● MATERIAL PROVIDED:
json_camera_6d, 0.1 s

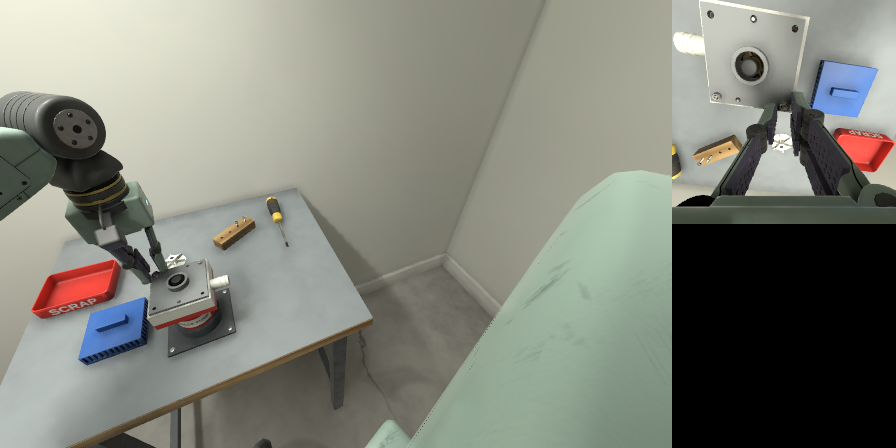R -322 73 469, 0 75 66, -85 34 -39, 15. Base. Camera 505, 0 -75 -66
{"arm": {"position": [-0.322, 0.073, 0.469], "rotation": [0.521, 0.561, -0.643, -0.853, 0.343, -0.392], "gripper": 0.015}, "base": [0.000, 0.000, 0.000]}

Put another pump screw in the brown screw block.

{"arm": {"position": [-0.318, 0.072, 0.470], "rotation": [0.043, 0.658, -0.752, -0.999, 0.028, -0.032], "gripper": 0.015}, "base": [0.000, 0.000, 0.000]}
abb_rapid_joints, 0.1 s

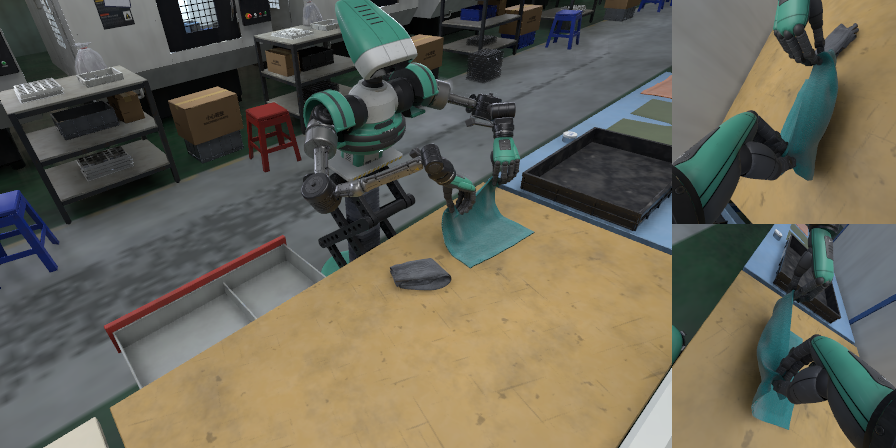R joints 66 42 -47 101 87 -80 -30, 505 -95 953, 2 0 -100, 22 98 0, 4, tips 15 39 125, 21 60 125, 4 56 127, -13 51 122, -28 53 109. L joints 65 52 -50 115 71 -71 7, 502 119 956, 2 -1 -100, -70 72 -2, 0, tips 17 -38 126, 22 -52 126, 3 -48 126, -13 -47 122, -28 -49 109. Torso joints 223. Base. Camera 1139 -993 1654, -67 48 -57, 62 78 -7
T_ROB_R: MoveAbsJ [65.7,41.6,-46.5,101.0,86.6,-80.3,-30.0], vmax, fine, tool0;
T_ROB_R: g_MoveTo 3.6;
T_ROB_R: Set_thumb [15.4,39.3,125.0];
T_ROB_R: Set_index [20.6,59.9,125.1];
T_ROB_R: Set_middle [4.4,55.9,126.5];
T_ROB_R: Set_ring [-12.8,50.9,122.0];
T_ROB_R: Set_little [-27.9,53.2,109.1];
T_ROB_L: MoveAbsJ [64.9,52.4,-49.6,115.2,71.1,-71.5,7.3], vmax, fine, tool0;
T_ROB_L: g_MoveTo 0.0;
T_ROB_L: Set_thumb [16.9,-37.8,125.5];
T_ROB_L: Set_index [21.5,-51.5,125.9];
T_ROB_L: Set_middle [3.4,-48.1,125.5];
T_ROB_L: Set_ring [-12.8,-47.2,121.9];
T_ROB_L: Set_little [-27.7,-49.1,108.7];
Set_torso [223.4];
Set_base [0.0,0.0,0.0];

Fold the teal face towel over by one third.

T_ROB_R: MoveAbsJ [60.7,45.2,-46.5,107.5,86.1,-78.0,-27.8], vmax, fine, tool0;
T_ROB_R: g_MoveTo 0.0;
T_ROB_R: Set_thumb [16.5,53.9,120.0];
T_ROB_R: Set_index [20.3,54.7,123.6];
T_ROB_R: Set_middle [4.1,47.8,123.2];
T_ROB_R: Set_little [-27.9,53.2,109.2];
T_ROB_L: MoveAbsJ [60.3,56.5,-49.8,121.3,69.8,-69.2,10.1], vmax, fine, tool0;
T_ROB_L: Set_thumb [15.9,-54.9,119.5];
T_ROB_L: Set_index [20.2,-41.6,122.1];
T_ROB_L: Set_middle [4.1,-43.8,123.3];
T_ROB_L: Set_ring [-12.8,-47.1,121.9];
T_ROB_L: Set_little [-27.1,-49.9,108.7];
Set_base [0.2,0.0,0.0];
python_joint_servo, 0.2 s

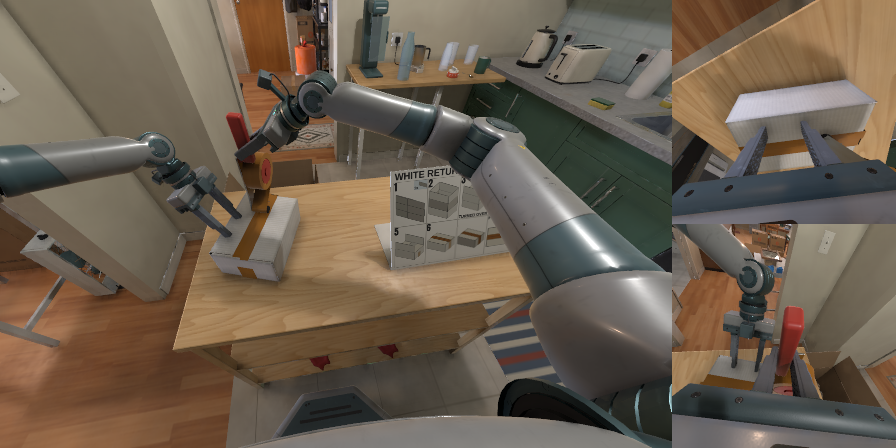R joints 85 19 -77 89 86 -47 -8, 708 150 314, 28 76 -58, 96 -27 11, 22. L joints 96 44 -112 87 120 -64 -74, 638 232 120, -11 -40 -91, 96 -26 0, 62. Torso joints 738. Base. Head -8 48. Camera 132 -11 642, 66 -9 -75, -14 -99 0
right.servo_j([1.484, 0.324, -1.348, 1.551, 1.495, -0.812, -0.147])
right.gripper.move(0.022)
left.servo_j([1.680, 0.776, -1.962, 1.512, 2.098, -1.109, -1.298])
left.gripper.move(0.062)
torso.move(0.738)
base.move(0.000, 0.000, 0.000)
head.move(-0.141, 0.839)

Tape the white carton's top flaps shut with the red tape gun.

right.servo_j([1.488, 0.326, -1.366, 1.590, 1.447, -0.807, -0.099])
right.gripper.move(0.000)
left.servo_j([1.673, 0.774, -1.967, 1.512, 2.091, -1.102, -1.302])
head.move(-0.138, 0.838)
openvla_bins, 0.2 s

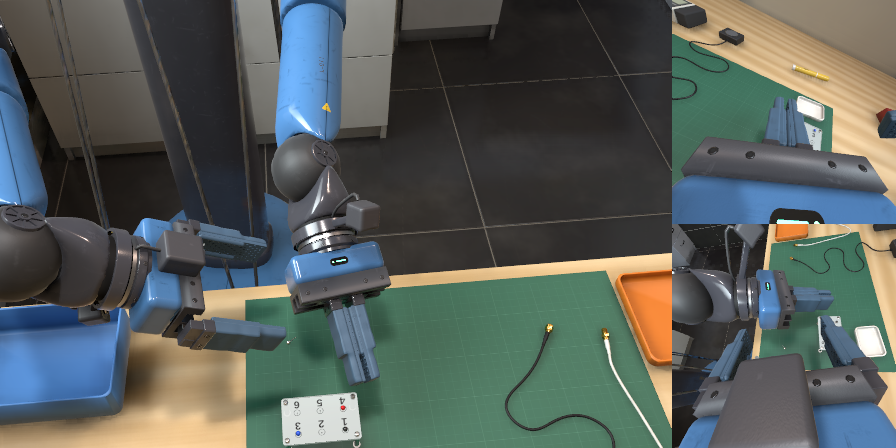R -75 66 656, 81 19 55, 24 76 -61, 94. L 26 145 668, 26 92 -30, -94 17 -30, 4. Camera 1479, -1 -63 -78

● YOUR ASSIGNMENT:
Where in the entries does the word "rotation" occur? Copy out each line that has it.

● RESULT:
{"arm": {"position": [-0.322, 0.073, 0.469], "rotation": [0.521, 0.561, -0.643, -0.853, 0.343, -0.392], "gripper": 0.015}, "base": [0.000, 0.000, 0.000]}
{"arm": {"position": [-0.318, 0.072, 0.470], "rotation": [0.043, 0.658, -0.752, -0.999, 0.028, -0.032], "gripper": 0.015}, "base": [0.000, 0.000, 0.000]}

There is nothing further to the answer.